The working minimum looks like this:

one regression set for each critical tool
a run after changing the model, prompt, and schema
separate checks for timeouts, retries, and duplicates
control over logs and PII masking
one owner for the schema and call rules

If the team compares several models, there is no point in changing SDKs and creating separate integrations for every run. It is easier to keep one OpenAI-compatible path to all models and change only the route. For teams in Kazakhstan and Central Asia, this can be set up through AI Router on api.airouter.kz: the code and SDK stay the same, and comparing model behavior under the same conditions becomes much easier.

It is better to agree on logs in advance, not after an incident.

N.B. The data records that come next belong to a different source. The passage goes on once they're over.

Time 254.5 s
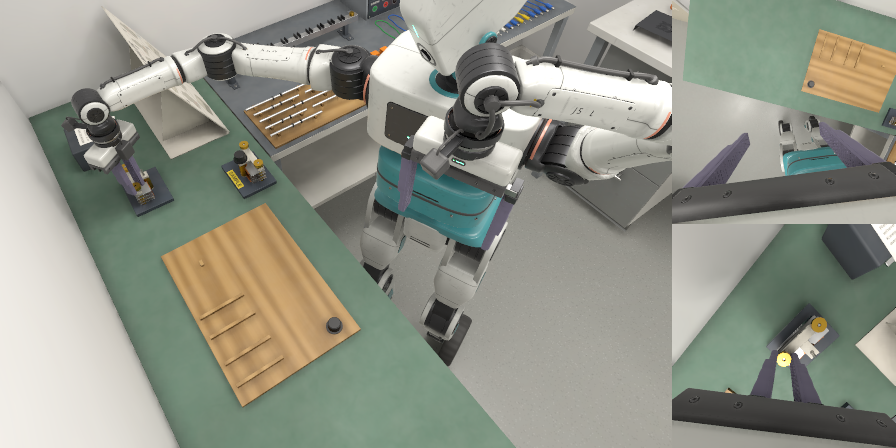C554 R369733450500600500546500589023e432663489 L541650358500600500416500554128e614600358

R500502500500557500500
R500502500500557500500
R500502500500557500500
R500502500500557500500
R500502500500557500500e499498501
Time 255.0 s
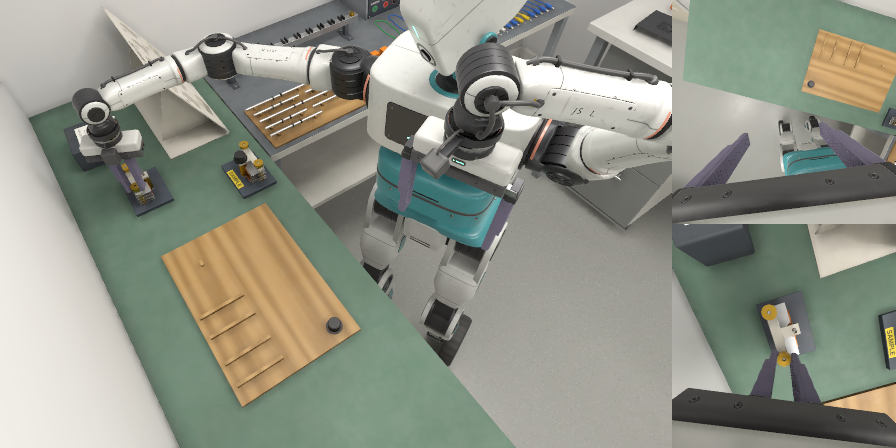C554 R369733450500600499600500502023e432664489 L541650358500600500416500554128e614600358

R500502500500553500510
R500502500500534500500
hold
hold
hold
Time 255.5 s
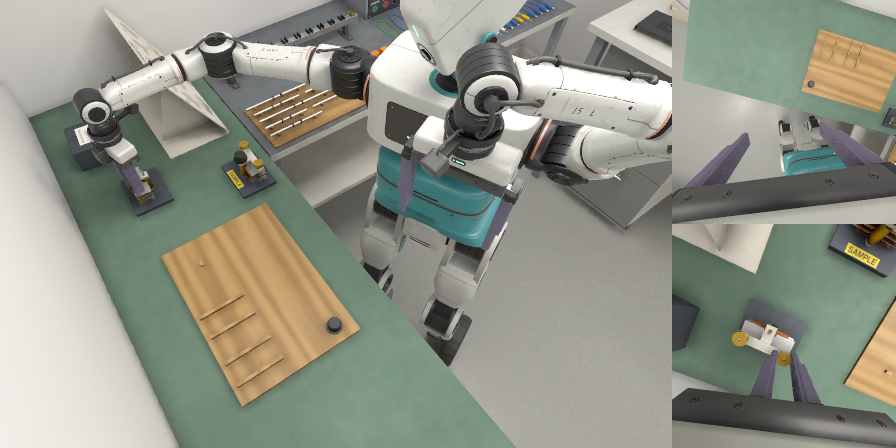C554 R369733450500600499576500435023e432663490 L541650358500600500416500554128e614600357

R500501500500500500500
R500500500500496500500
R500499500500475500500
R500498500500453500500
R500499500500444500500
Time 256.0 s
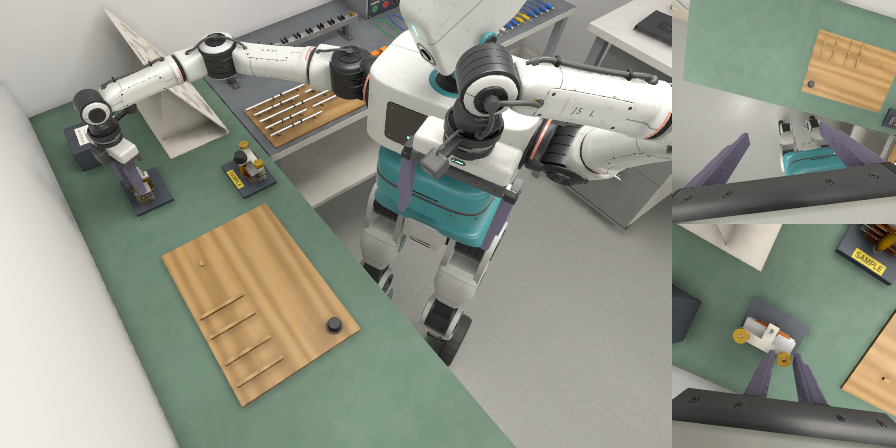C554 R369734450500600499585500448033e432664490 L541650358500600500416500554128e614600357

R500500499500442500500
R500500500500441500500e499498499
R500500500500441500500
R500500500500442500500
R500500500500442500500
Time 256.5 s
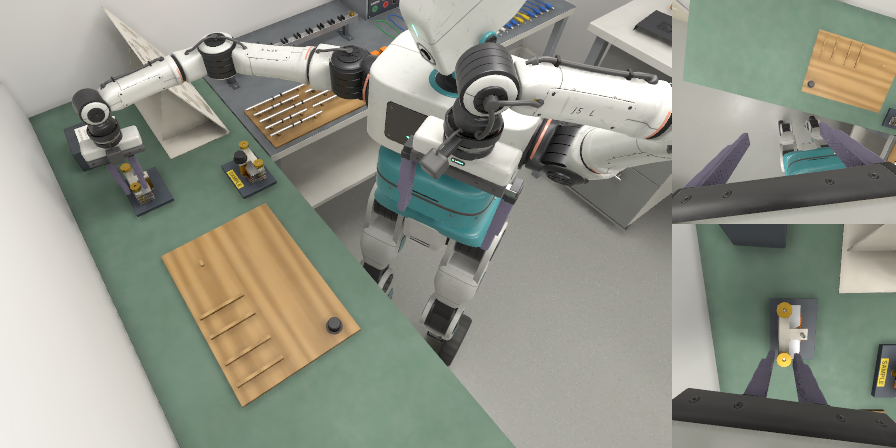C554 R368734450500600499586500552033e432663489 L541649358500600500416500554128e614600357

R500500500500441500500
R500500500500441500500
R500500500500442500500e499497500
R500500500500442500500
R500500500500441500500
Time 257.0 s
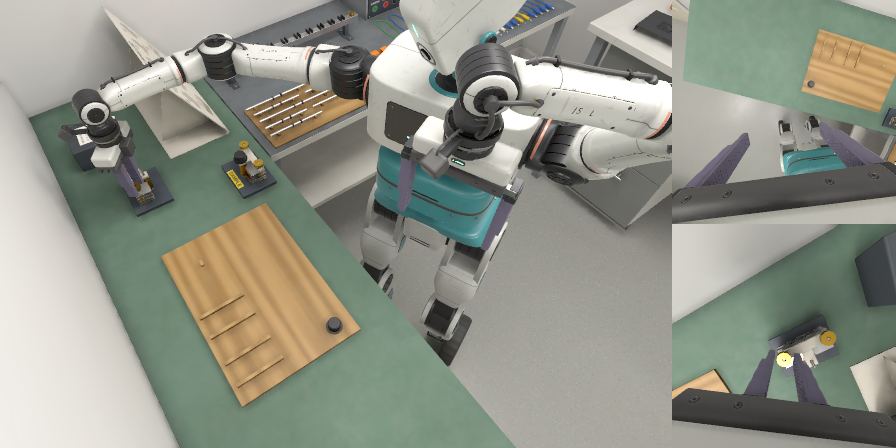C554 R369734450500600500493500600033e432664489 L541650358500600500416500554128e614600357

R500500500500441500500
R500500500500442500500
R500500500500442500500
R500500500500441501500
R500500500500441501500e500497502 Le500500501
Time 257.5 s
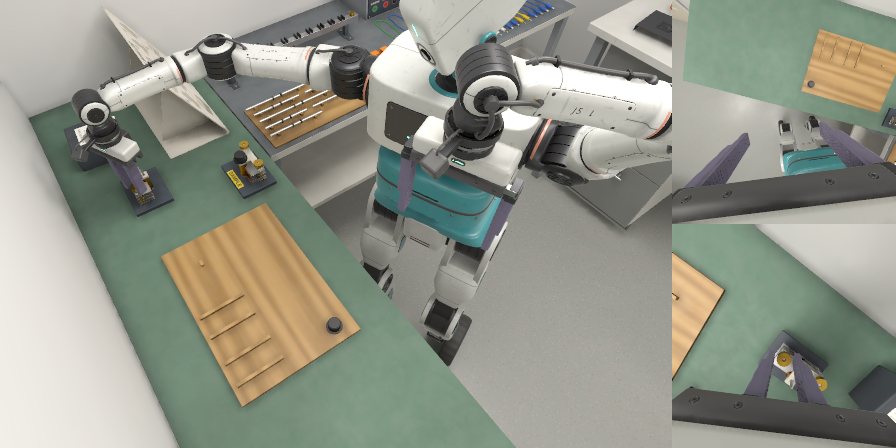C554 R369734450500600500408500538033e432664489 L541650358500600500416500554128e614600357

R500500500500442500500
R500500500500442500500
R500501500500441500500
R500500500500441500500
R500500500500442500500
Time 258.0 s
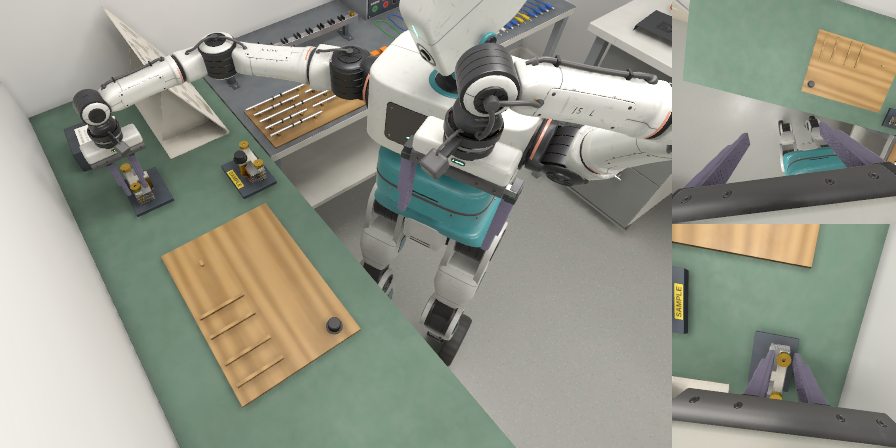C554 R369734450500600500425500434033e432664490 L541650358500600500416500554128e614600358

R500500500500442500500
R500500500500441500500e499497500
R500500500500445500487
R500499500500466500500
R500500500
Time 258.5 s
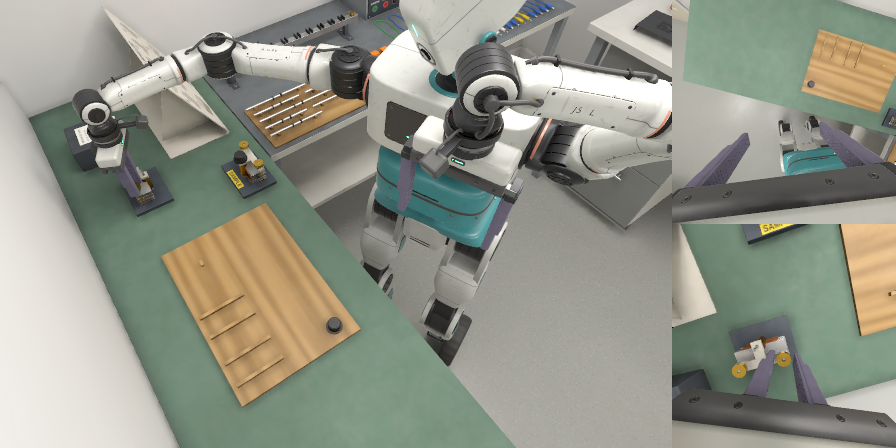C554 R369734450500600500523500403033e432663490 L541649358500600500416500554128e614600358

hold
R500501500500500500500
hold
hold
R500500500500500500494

Decide where you store requests and responses, who has access to raw tool arguments, how long logs live, and how personal data is masked. If the arguments may contain IINs, phone numbers, addresses, or medical data, the masking rule should work by default.

And one last thing: the schema, tests, and retry rules should have an owner. One person or one team. Otherwise the schema changes, tests lag behind, and the repeated call starts behaving differently in neighboring services. In practice, that is what breaks production more than the model itself.